Adobe is making its first foray into the customer experience management space by releasing an enterprise ‘web experience management’ offering that is intended to boost consumer acquisition and engagement.
The vendor has integrated the Day Software’s Software-as-a-Service-based CQ5 web content management software that it acquired last year with its Online Marketing Suite and the Omniture analytics system that it purchased in 2009. The goal is to enable users to target personalised content at customers across multiple channels, including mobile and the social web, in a bid to increase sales conversion rates.
Neil Morgan, Adobe Enterprise’s marketing director, said: "This is the first of a number of announcements that we’ll make during the course of this year, but today we’re announcing our entry into the CEM market and our vision for CEM. Our first product is focused on web experience management, which provides the basis for people to do multi-channel personalisation."
He claimed that the vendor was the first to create a single integrated suite that connected "behavioural data with content and targeting". Up until this point, customers had to "buy systems and tie them together themselves, which is not trivial", he added.
Additional offerings in complementary CEM areas such as customer on-boarding are also expected follow in the third quarter of this year, and in 2012 there will be announcements focused on the vendor's CEM platform and the cloud.
"The aim is to work our way down through the customer lifecycle, focusing on the experience, on how efficient the process is, how well you communicate and how personalised and consistent across channels and time it is," Morgan said.
The first announced customer to employ the new system, meanwhile, is Waitrose.

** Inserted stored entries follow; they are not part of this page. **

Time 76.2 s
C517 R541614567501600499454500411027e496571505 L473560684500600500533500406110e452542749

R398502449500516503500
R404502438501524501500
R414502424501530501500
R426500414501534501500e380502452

It has spent £10 million on a new ecommerce environment based on CQ5, which will be launched under the Waitrose.com brand in the second week of March.
The platform will replace the retailer’s Waitrose Direct online grocery site and is intended to provide a "contemporary and intuitive" experience across all of the retailer’s online channels, which include Waitrose Entertaining.
The aim is also to provide ‘personal touch’ functionality that will, for example, enable consumers to make specific requests to a personal shopper who will be responsible for selecting their purchases.